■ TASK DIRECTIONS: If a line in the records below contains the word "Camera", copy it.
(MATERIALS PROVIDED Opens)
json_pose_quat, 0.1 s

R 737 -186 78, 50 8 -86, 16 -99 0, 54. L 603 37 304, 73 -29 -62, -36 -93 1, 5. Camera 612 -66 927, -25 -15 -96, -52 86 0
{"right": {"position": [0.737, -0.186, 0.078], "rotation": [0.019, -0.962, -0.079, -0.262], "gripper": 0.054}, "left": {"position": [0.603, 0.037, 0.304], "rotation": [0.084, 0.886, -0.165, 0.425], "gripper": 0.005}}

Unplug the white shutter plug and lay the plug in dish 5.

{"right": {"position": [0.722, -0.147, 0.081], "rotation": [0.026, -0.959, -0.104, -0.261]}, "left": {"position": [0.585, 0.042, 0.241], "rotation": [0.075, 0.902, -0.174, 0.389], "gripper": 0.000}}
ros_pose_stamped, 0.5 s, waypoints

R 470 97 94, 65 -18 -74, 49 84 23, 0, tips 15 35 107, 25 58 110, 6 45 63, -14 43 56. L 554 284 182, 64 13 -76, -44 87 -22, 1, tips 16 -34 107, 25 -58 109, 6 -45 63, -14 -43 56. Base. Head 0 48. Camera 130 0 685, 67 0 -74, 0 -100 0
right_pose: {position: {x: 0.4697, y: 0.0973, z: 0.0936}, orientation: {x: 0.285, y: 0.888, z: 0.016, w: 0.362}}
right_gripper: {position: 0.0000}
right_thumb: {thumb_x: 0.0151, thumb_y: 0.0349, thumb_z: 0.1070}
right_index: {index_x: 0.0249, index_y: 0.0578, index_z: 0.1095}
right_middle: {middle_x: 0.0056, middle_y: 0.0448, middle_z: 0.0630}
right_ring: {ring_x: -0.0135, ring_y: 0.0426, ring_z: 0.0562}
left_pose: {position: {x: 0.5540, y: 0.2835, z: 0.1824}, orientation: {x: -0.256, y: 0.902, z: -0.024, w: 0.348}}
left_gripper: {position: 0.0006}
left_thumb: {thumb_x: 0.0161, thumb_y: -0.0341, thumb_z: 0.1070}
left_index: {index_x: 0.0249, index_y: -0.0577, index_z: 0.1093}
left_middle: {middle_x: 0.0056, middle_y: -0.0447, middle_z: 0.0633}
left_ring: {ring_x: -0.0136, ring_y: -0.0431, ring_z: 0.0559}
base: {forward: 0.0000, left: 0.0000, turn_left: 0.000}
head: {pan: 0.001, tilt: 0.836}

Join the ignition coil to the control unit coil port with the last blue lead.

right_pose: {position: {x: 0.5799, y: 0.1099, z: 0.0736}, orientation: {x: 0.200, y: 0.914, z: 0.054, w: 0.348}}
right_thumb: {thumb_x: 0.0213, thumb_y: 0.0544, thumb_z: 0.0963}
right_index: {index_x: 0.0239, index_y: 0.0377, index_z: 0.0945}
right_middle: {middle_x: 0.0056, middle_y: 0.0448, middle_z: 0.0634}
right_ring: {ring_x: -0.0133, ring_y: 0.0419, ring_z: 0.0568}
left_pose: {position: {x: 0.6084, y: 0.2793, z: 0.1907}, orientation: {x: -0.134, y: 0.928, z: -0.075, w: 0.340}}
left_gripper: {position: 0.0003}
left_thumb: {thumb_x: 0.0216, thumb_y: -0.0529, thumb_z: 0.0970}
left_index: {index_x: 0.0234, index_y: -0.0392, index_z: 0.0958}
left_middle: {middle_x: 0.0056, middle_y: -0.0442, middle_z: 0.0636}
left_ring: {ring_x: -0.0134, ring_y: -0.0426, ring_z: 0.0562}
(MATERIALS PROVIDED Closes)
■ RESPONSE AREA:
R 737 -186 78, 50 8 -86, 16 -99 0, 54. L 603 37 304, 73 -29 -62, -36 -93 1, 5. Camera 612 -66 927, -25 -15 -96, -52 86 0
R 470 97 94, 65 -18 -74, 49 84 23, 0, tips 15 35 107, 25 58 110, 6 45 63, -14 43 56. L 554 284 182, 64 13 -76, -44 87 -22, 1, tips 16 -34 107, 25 -58 109, 6 -45 63, -14 -43 56. Base. Head 0 48. Camera 130 0 685, 67 0 -74, 0 -100 0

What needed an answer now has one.